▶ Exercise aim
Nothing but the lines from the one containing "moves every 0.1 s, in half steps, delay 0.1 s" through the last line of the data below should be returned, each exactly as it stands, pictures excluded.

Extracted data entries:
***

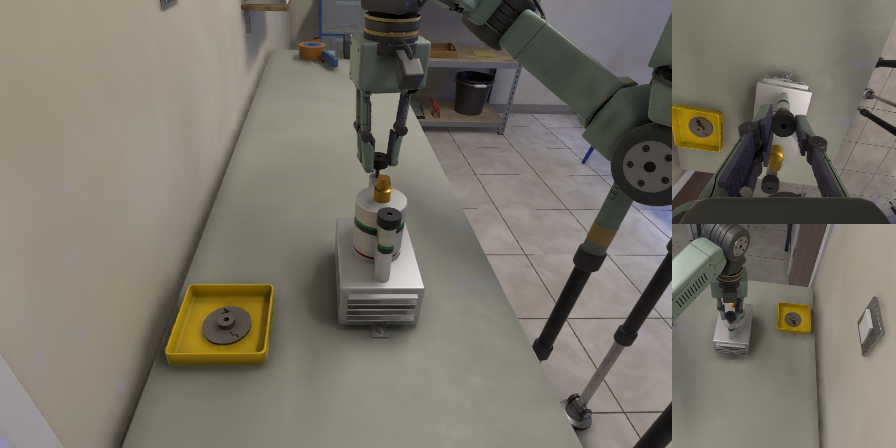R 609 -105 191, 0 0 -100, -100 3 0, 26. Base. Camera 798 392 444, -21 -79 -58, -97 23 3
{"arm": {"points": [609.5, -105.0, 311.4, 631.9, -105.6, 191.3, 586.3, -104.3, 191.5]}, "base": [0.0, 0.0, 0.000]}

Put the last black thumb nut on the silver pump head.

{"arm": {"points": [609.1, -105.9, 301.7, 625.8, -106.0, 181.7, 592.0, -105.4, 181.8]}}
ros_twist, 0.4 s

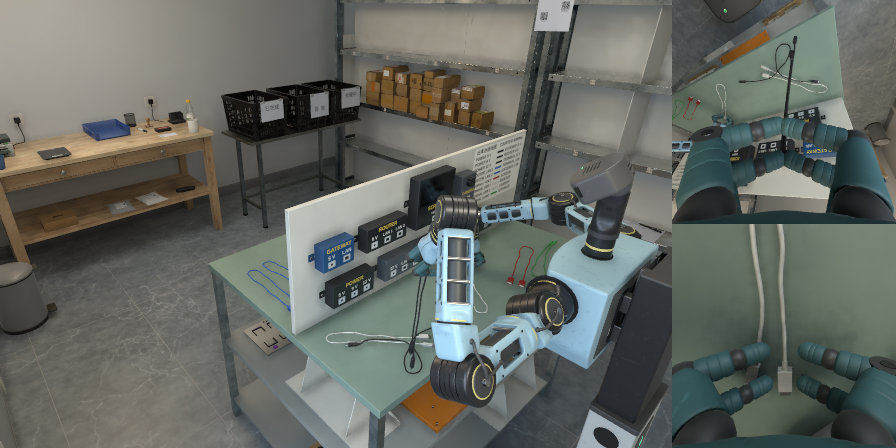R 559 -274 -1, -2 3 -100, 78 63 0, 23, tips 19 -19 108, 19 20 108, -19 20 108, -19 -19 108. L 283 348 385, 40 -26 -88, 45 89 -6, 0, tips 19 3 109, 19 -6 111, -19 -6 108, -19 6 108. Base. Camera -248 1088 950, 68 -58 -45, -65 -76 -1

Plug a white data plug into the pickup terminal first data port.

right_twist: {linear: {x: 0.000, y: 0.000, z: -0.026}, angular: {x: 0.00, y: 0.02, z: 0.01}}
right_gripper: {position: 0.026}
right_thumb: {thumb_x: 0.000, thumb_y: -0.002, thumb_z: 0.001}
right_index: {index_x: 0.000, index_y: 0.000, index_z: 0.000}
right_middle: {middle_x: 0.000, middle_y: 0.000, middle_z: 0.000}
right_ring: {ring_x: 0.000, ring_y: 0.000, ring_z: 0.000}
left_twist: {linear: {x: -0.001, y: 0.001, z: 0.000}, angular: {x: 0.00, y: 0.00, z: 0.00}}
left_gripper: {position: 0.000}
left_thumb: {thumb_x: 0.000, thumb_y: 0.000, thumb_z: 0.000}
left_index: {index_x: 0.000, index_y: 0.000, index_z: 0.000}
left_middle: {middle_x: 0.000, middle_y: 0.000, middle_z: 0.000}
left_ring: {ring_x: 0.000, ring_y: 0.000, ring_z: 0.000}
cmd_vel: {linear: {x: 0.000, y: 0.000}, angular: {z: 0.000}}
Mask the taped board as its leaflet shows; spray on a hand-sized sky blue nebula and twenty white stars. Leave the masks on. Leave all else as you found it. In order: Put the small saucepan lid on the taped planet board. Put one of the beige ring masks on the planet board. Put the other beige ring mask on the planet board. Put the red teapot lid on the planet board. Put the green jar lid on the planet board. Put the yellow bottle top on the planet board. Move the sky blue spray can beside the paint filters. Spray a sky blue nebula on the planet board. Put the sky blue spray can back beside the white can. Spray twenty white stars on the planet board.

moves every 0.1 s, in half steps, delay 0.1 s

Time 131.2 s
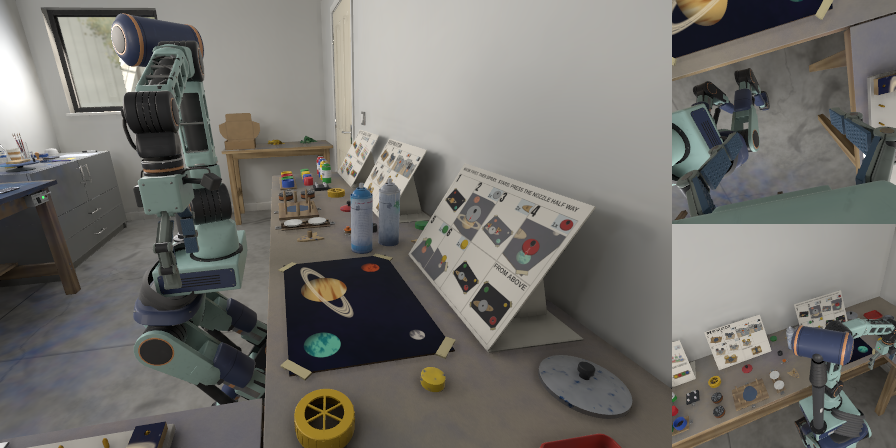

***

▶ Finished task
moves every 0.1 s, in half steps, delay 0.1 s

Time 131.2 s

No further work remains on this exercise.